中瀬古は重々しい口調で、こう言い放った。
「お前の抱えている事情を、高野先生に伝えていいか?」
「前にも言ったが、やめろ」
俺はきっぱり断った。
「もしそれがきっかけで、高野が俺の問題に関わってきたら、それこそ大問題になる。姉さんの怖さはお前もわかってるだろ?」
「まあな」
中瀬古はうなずいた。
「でも、わかってるからこそ、これだけは言える。お前の姉さんに対抗できる人物は――俺の知り合いでは高野先生しかいない」
「姉さんに対抗できる人物は……高野しかいない?」
「ああ」
中瀬古は自信たっぷりの顔で、もう一度うなずいた。
「この間、俺は高野先生の真の強さを知ったんだよ」
「……お前が高野に蹴られて痛い目に遭った日のことか?」
「いや、それじゃない。お前は知らないエピソードだ。俺と高野先生との二人だけの秘密だから詳細は言えないが――高野先生はとにかく強い。色んな意味で強い。口論も、ケンカもだ」
たしかに高野の実力は計り知れないものがある。言われてみれば、姉も高野の存在を脅威に感じていたしな。だからこそ、姉は「あの女と関わるな」と言ったのだろう。

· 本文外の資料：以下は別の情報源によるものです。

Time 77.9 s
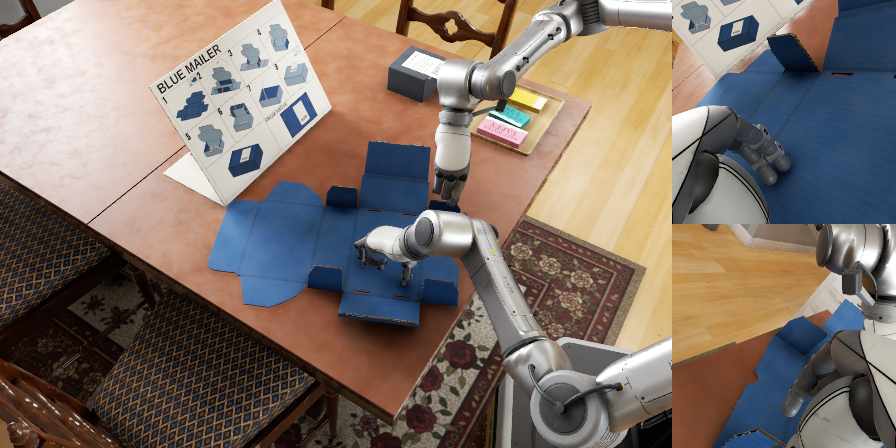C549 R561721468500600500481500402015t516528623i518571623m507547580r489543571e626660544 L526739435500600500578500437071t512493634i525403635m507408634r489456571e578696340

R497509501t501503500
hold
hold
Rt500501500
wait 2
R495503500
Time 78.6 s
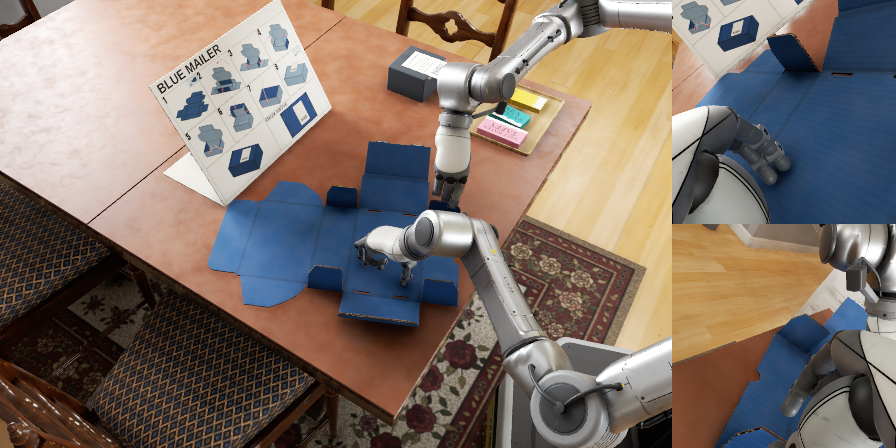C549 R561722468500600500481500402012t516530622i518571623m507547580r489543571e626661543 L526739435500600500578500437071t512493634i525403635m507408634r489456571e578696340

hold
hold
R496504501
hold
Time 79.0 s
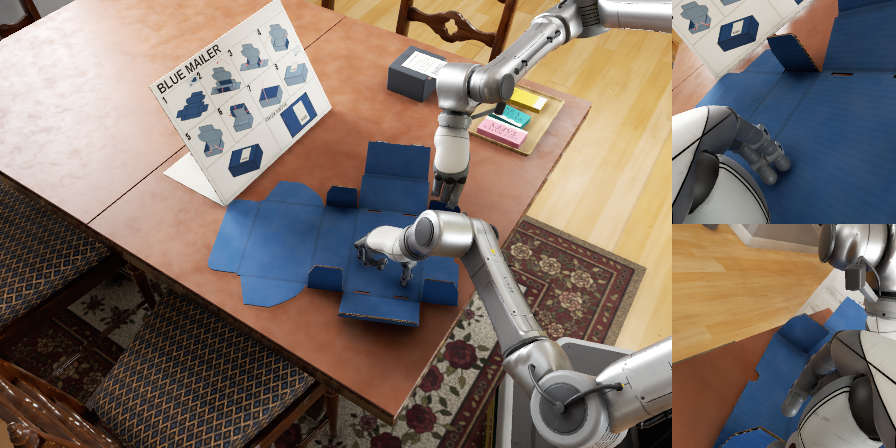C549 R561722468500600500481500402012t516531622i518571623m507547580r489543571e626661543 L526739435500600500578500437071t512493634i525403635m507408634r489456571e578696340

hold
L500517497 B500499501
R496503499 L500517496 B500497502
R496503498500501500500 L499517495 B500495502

「だからさ、九条。悪いことは言わねえ。お前の姉さんを説得したけりゃ、高野先生を頼れ。お前の抱えている問題を解決したけりゃ、高野先生を頼れ。逃げず、隠さず、すべて打ち明けちまえよ。あの人なら――お前の力になってくれる」
実際に俺も助けられたんだ――みたいな、やけに気持ちのこもった声で、中瀬古はそう言った。
「………………」
俺は数秒、思案した。……なるほど、中瀬古の主張はわかった。
「まあ、そうだな」
だから俺は本音で答えてやる。
「きっとお前の提案は正しい。高野は姉さんに対抗できる。それは認めてやる」
「だったら、伝えてもいい――」「でもな」
ぱあっと表情を輝かせた中瀬古を制止して、俺は答えを告げた。
「勝率のわからない勝負には賭けられない。失敗したときのリスクがでかすぎるからな」
それに――と前置きして、俺は続けた。
「実際、高野は姉さんの説得に失敗している。失敗の原因はお前によるものだが、その事実は誰にも覆せない」
俺にとっては、それがすべてだ。だから中瀬古の主張する成功例に、全幅の信頼を置くことはできない。

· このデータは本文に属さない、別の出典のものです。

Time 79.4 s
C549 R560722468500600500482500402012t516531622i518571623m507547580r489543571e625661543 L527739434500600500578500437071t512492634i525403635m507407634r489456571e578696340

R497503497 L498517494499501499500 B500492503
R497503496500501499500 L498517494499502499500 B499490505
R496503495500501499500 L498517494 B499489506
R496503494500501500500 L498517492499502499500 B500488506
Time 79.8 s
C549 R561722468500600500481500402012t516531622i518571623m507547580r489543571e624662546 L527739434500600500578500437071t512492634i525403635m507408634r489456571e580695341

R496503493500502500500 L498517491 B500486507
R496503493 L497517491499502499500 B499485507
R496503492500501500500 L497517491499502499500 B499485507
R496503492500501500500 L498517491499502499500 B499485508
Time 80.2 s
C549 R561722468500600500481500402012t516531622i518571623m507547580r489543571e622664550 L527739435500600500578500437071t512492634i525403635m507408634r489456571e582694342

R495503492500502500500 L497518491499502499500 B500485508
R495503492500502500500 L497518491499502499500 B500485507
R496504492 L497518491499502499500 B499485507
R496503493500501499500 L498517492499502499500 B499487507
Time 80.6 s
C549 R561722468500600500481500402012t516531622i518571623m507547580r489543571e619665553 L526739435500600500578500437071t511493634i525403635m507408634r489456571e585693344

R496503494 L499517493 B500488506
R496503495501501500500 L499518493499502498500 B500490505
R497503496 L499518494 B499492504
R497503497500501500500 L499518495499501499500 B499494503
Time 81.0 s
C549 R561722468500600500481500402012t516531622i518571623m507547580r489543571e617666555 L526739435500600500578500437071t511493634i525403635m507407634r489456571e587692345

「俺が本当に信頼できるのは、俺が見てきたすべてだ。重要な場面では、自分の見てきたもので判断したいんだ」
言い切って、俺は中瀬古の目を見据えた。これ以上、何も言うことはない。
「……………………」
中瀬古は長い沈黙の後、「……そうか」と言って、納得の意を示した――かと思いきや、
「……これだけ説得してイエスと答えないなら、強硬手段しかねえな。つーか、そもそも確認を取る必要なんてなかったんだよな」
とんでもないことを言い始めた。この数分間のやりとりを無駄にすることを示唆した内容だった。
「な、何言ってんの、お前?」
中瀬古得意のつまんねえギャグなのかと思い、俺は訊ねる。
「あ? 独り言だから気にすんな、お前には関係ねえ」と、中瀬古。
平然とした顔つきで答えやがった。
「いやいや関係ないことないだろ」
あえて俺に聞こえるようにふざけたことを抜かしやがって。もしや、強烈なアキレス腱固めがご所望なのか?

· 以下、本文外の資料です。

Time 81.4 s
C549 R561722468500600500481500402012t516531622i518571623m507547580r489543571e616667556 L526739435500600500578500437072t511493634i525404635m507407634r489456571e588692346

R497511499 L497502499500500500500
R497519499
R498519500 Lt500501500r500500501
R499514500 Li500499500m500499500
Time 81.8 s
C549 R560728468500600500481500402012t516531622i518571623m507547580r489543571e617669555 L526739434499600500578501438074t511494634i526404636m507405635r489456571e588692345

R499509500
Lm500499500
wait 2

「俺が誰に何を言おうが言うまいが、俺の勝手だ。誰にも制限されるこたあねえ」
「……おい、これ以上ふざけんなよ。中瀬古」
さすがに本気でカチンときたので、俺は脅しの意を含めてこう言った。
「もう一度痛い目に遭いたくなけりゃ、高野には言うなよ」
「……いいぜ、やってみろよ。もし痛い目に遭わされたら、すぐに……いや――あえて言わなくても、俺の言わんとすることはわかるよな?」
中瀬古は不敵な笑みを浮かべた。
「教師に殴られてこっそり笑ってるような、お前ならな」
「……くっ!」
俺は歯噛みした。中瀬古の発言は想定外だった。不良の番長であるところの中瀬古だけは、自分のメンツを守るために、決して『正義の力』を借りることはないと思っていた。だから今までは、こいつよりも肉体的な力が強ければ、こいつには勝てると思っていた。
しかし、ここにきて形勢は逆転した。
「アキレス腱固めでもなんでもいいからやってみろよ! ケガしたらすぐさま警察に通報してやるぜ! 何なら思いっきり殴ってみてもいいぜ! それこそお前の家族にばれたら大問題になるからな!」
中瀬古は挑発を続けた。正論で俺を攻め立てた。そして、対中瀬古との戦いにおいて全戦全勝の俺を窮地に追い込んだ。
その結果――
「……望むところだ」
俺は自棄になった。何もできずに中瀬古に負けるのだけは嫌だった。せめて――
「俺の名を思い出したくなくなるまで、殴ってやる!」
そう叫んで、強く拳を握りしめた直後だった。
「――お前ら、またケンカしてんのか?!」
それはまたしても不意のことで、背後から高野のハスキーな声が響いてきた。
振り向くと、荒く呼吸をする高野が、十メートルほど離れた場所に立っていた。
これは――多少の違いはあれど、まるで高野と初めて出会った場面を再現したかのようだった。
俺は硬直しかけたが、あのときの二の舞を踏むつもりはなかった。
「……っ!」
自分の意志とは関係なく震え始める両足を制御し、
「あっ!」
と高野が叫ぶ間もなく、俺はその場から全力で逃げ出した。
カバンを教室に置いたまま。
後先考えずに校舎を飛び出し、家に向かったのだった。